The bus leaves Monday to Friday at 8.30am sharp outside the Sant Antoni market in Barcelona’s Eixample district, but this is no ordinary vehicle; it has hundreds of wheels, dozens of drivers – and no passengers. This is the Barcelona bicibús, the fun, safe mode of transport that makes going to school feel like a party.
On a cool September morning, a group of about 60 parents and children aged three to 11, on bikes and scooters, gather in the Plaça Conxita Pérez for the school run. This being Friday, the mood is especially festive. Dua Lipa’s Dance the Night is playing and there’s an air of excitement as though the kids were going on an excursion, not just to school.
“When we started out two years ago there were 20-30 people, now there are 60-70,” says Genís Domínguez, a bicibús organiser. The concept has been around since the 1990s, he explains, but locally, it began three years ago in the Catalan town of Vic.

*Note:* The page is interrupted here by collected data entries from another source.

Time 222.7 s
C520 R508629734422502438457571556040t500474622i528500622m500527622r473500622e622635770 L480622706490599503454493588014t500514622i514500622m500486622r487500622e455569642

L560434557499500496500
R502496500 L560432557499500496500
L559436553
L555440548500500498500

However, he says, they’ve had to adapt the idea for it to function in their neighbourhood. The Eixample (meaning the extension) is a grid system of streets that more than doubled the size of Barcelona at the end of the 19th century. Designed around what were then radical concepts of public health, the streets were wide to offer citizens breathing space compared to the confines of the densely populated old town. But today these same streets are choked with traffic.
Whereas in Vic the bicibús follows narrow streets or cycle lanes, the only way to move safely in the Eixample, with its high volume of fast-moving traffic, is to occupy the entire road, and to treat the bicibús as a single vehicle. One or two adults lead the group, with two or three others on each flank. A police patrol car brings up the rear to ward off any impatient motorists.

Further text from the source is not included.